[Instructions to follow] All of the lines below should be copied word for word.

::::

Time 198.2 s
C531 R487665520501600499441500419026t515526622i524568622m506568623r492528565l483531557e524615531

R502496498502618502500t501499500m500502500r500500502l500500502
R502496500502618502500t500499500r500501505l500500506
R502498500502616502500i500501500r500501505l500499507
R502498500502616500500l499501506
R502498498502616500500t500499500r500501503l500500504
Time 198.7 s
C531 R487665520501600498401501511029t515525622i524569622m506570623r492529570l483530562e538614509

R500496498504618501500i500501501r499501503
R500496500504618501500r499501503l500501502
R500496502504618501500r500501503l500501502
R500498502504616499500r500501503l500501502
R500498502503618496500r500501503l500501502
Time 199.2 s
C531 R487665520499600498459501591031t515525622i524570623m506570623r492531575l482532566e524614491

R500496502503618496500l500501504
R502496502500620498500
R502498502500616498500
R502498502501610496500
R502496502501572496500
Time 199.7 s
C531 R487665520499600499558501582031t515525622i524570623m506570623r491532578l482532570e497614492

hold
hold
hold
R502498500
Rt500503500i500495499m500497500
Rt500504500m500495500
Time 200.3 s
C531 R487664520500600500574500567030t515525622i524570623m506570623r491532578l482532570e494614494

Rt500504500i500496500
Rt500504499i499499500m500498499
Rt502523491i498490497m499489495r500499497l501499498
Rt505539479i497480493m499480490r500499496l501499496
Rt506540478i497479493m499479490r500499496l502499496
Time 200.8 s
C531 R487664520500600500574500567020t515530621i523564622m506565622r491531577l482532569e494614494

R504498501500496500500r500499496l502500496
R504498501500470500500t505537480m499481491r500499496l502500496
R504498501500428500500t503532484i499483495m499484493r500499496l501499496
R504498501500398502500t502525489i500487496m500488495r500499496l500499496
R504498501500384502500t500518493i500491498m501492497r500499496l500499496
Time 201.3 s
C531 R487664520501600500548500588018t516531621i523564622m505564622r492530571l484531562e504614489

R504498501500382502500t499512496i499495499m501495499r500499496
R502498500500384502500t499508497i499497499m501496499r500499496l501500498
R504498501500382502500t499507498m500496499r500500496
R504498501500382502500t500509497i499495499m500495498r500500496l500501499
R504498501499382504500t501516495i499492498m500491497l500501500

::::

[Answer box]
Time 198.2 s
C531 R487665520501600499441500419026t515526622i524568622m506568623r492528565l483531557e524615531

R502496498502618502500t501499500m500502500r500500502l500500502
R502496500502618502500t500499500r500501505l500500506
R502498500502616502500i500501500r500501505l500499507
R502498500502616500500l499501506
R502498498502616500500t500499500r500501503l500500504
Time 198.7 s
C531 R487665520501600498401501511029t515525622i524569622m506570623r492529570l483530562e538614509

R500496498504618501500i500501501r499501503
R500496500504618501500r499501503l500501502
R500496502504618501500r500501503l500501502
R500498502504616499500r500501503l500501502
R500498502503618496500r500501503l500501502
Time 199.2 s
C531 R487665520499600498459501591031t515525622i524570623m506570623r492531575l482532566e524614491

R500496502503618496500l500501504
R502496502500620498500
R502498502500616498500
R502498502501610496500
R502496502501572496500
Time 199.7 s
C531 R487665520499600499558501582031t515525622i524570623m506570623r491532578l482532570e497614492

hold
hold
hold
R502498500
Rt500503500i500495499m500497500
Rt500504500m500495500
Time 200.3 s
C531 R487664520500600500574500567030t515525622i524570623m506570623r491532578l482532570e494614494

Rt500504500i500496500
Rt500504499i499499500m500498499
Rt502523491i498490497m499489495r500499497l501499498
Rt505539479i497480493m499480490r500499496l501499496
Rt506540478i497479493m499479490r500499496l502499496
Time 200.8 s
C531 R487664520500600500574500567020t515530621i523564622m506565622r491531577l482532569e494614494

R504498501500496500500r500499496l502500496
R504498501500470500500t505537480m499481491r500499496l502500496
R504498501500428500500t503532484i499483495m499484493r500499496l501499496
R504498501500398502500t502525489i500487496m500488495r500499496l500499496
R504498501500384502500t500518493i500491498m501492497r500499496l500499496
Time 201.3 s
C531 R487664520501600500548500588018t516531621i523564622m505564622r492530571l484531562e504614489

R504498501500382502500t499512496i499495499m501495499r500499496
R502498500500384502500t499508497i499497499m501496499r500499496l501500498
R504498501500382502500t499507498m500496499r500500496
R504498501500382502500t500509497i499495499m500495498r500500496l500501499
R504498501499382504500t501516495i499492498m500491497l500501500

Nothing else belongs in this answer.